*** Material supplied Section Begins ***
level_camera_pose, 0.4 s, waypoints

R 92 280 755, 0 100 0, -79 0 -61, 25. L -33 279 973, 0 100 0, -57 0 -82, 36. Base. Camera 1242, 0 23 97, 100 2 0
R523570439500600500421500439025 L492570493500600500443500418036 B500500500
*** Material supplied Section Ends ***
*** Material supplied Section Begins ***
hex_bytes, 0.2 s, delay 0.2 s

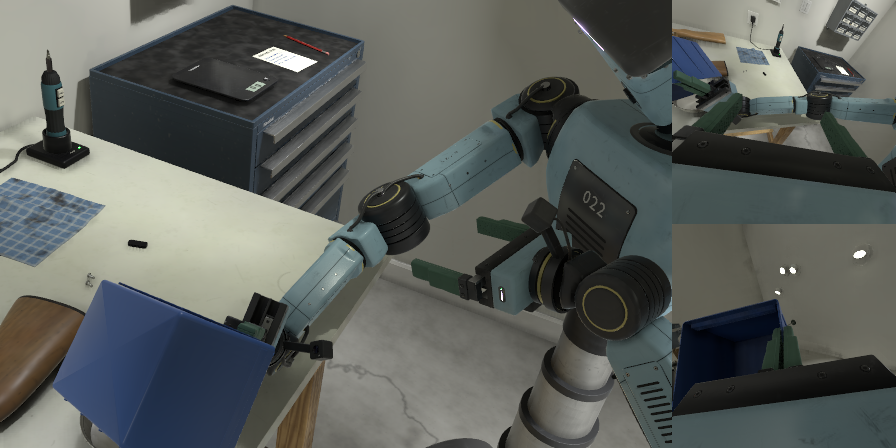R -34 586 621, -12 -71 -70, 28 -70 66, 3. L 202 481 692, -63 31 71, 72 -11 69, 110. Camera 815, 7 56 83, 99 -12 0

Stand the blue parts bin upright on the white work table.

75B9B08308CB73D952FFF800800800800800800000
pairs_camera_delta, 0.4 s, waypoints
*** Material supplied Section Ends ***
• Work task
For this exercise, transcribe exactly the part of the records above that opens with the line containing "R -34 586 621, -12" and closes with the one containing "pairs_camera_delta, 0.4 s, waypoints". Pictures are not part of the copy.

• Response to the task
R -34 586 621, -12 -71 -70, 28 -70 66, 3. L 202 481 692, -63 31 71, 72 -11 69, 110. Camera 815, 7 56 83, 99 -12 0

Stand the blue parts bin upright on the white work table.

75B9B08308CB73D952FFF800800800800800800000
pairs_camera_delta, 0.4 s, waypoints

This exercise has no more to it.